As his teammates watched, QB Russell Wilson finally put his running game in gear against the Packers. / Jonathan Nesvig, Sportspress Northwest

No freaky finishes this time. Just a plain old revenge beat-down. As much as the Green Bay Packers denied it, they had to have the game. As much as the Seahawks might be ashamed to admit it, they gave it to the Packers.

Penalties. Turnovers. Missed tackles. Missed runs.

Winning at Lambeau Field — which held the largest regular-season crowd in its storied history — with QB Aaron Rodgers in charge required near perfection. The Seahawks weren’t close. They weren’t terrible. They just weren’t close.

“We got to get out of our own way,” coach Pete Carroll said after the 27-17 loss in which they had a fourth-quarter lead, but for the third time in a row (including the Super Bowl), gave it up. “Really disappointed in the finish. We were so good at finishing, something we’ve taken great pride in.

“We had a chance to win both these games (including a 34-31 overtime loss in St. Louis) with a lead and we didn’t protect it properly.”

Among the many errors, two mistakes loomed as especially uncharacteristic, for different reasons — a second-quarter pass interference call on CB Richard Sherman, and a fourth-quarter ejection of LB K.J. Wright.

On a second-and-17 play from hia own 13-yard-line, Rodgers dropped deep and launched a pass that traveled 60 yards to WR Ty Montgomery. Sherman was covering, then released, presumably to FS Earl Thomas. But Thomas only belatedly responded, and Sherman hastily ran after Montgomery, who slowed to catch the under-thrown ball. Sherman bumped him before the ball arrived.
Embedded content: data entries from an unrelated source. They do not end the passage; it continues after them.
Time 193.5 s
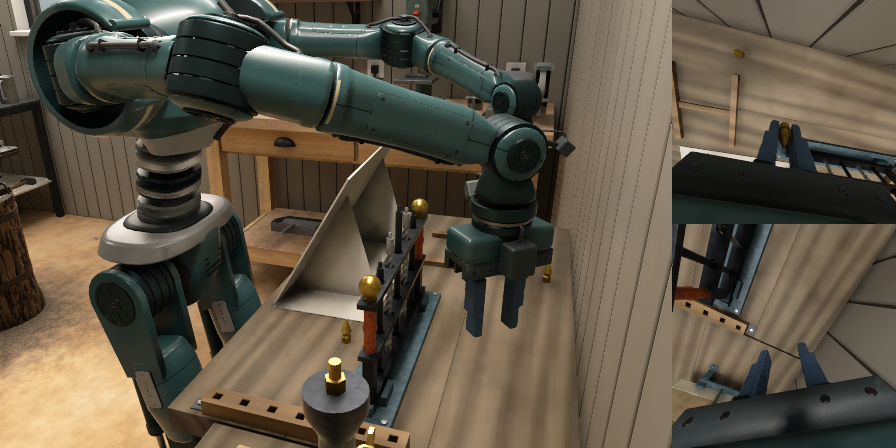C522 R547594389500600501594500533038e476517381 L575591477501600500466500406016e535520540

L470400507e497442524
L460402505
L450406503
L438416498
The immense 52-yard penalty set up in five more plays a Mason Crosby field goal that extended Green Bay’s lead to 13-3 at halftime.

With the Packers ahead 24-17 halfway through the fourth quarter, Wright was ejected for a fight with Green Bay TE Richard Rodgers after a running play. Both players were penalized but only Wright was ejected, further diminishing a defense run ragged chasing the elusive Rodgers. The drive led to Crosby’s last of four field goals with 4:54 left that made it a two-score deficit.

“We were chasing him all over the place,” said Carroll of Rodgers, “but we couldn’t get him.”

What was unusual was that Sherman and Thomas rarely mis-communicate, and Wright rarely behaves so foolishly. These two unrelated plays prompted an irresistible thought — would the episodes have happened with Kam Chancellor in the game?

Much of Chancellor’s reputation is built on his ferocious hits. But other aspects of his play are just as valuable, including experience and leadership.

Primarily because of his holdout, the Seahawks are a mess in the secondary. The Seahawks benched Dion Bailey, who filled in for Chancellor in St. Louis, and started in Green Bay DeShawn Shead, who practiced little at the position recently, spending more time at corner.

Both players’ inexperience plays out in coverage responsibilities. As well as their own jobs, Sherman and Thomas have to make sure the newbies are assignment-correct, and help cover for them if they are not.

What happened on the Montgomery pass isn’t clear, and the players probably wouldn’t be honest about it anyway. But if Chancellor were holding down his end, the chance for epic errors such as that are greatly reduced.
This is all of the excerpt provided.